Sir Tim Berners-Lee is also encouraging governments to make more data available online

Oct 13, 2009 11:20 GMT  ·  By
Sir Tim Berners-Lee, director of the W3C, is encouraging governments to make more data available online
   Sir Tim Berners-Lee, director of the W3C, is encouraging governments to make more data available online

Speaking at a technology symposium at the Finnish Embassy in Washington, Sir Tim Berners-Lee, the creator of the world wide web as we know it today and the director of the World Wide Web Consortium, the web standards organization, made some comments about the future of the Internet, and the need for governments to get more involved and open more data online, On a lighter note, he also mentioned that the ever-present “//” after the colon in every web address was largely unnecessary and perhaps he shouldn't have added them to the nascent standard.

“Look at all the paper and trees,” he told New York Times reporter Steve Lohr in the interview, “that could have been saved if people had not had to write or type out those slashes on paper over the years — not to mention the human labor and time spent typing those two keystrokes countless millions of times in browser address boxes. The “//” was a programing convention at the time and it indicated that this was the “root” of the URL but in retrospect Berners-Lee believes the web could have done well without it.

He went on to speak about the future of the Internet, more specifically about what is called the “semantic web,” the need to have the meaning of all of the data online known, making it easier for all of the different information scattered on the web to be correlated and put in context. There has been a drive towards this and search engines like Google's Squared project are trying to structure the data available in a meaningful way.

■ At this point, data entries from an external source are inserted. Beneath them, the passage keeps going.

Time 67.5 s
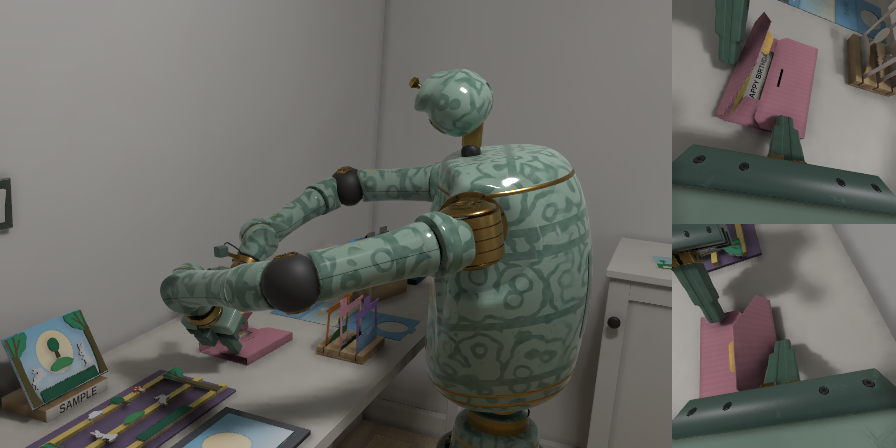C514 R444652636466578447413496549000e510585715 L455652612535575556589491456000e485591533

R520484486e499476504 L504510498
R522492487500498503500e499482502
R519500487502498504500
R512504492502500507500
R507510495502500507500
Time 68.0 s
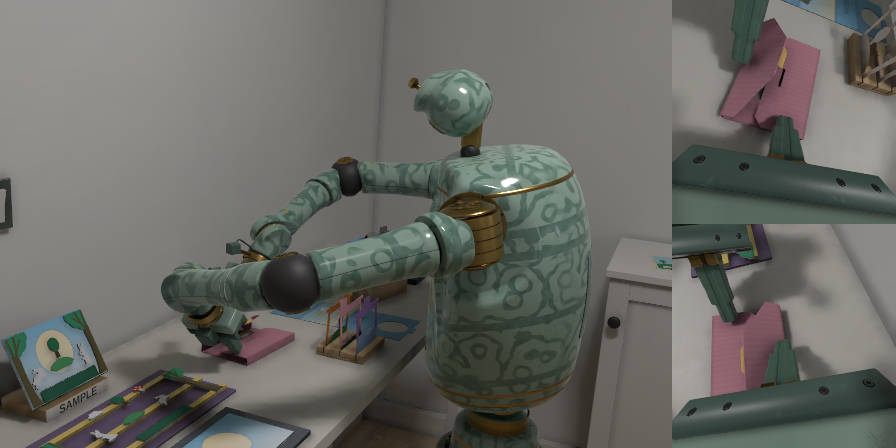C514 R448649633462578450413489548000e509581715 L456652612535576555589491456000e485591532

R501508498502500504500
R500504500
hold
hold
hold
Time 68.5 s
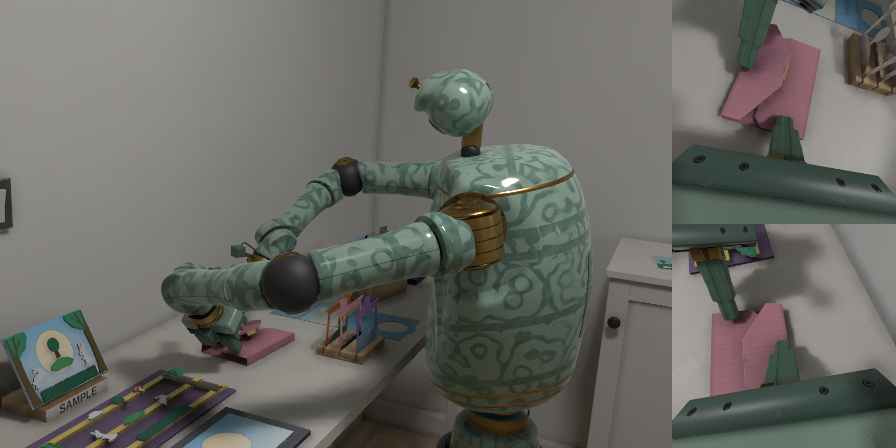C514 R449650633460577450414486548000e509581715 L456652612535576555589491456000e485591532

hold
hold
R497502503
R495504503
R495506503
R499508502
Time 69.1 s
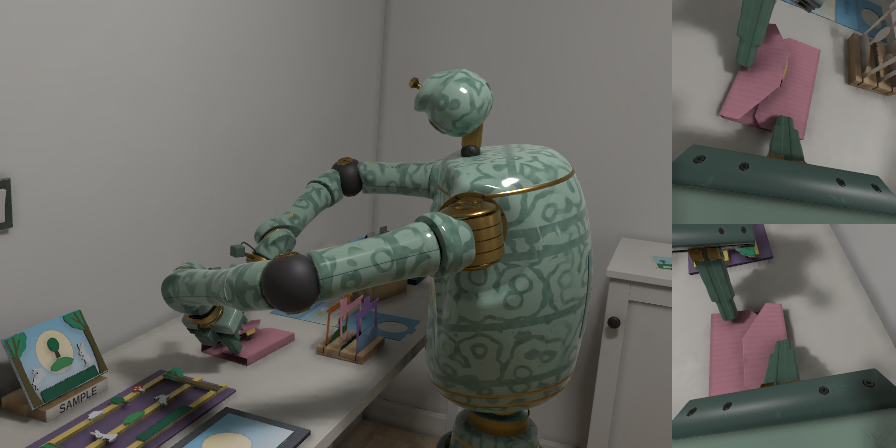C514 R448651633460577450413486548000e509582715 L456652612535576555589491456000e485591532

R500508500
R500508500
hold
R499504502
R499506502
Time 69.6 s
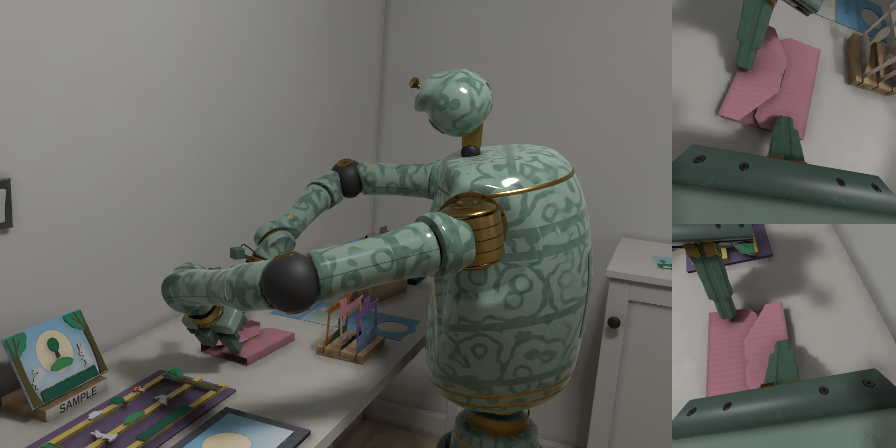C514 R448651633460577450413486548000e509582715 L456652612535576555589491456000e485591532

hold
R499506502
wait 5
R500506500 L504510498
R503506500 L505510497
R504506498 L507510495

Berners-Lee also spoke about the latest move to encourage governments to make more data available online for the public and interested parties to provide for a more transparent and open process but also for better efficiency. He cited the efforts of the British government in making more information open and also listed some of the practical benefits of this move. The White House has also been on a campaign to move some operations online and make data more easily available.